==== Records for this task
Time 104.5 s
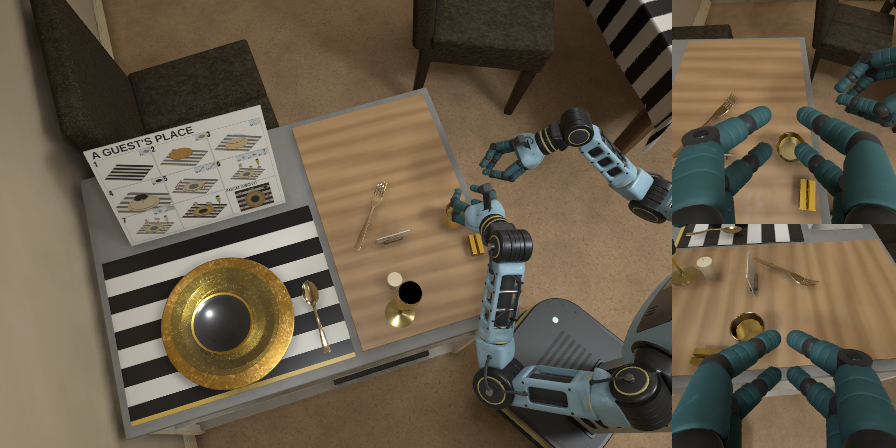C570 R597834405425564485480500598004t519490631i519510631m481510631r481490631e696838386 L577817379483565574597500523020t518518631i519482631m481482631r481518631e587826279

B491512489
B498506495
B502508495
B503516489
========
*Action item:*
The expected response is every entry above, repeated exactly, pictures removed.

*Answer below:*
Time 104.5 s
C570 R597834405425564485480500598004t519490631i519510631m481510631r481490631e696838386 L577817379483565574597500523020t518518631i519482631m481482631r481518631e587826279

B491512489
B498506495
B502508495
B503516489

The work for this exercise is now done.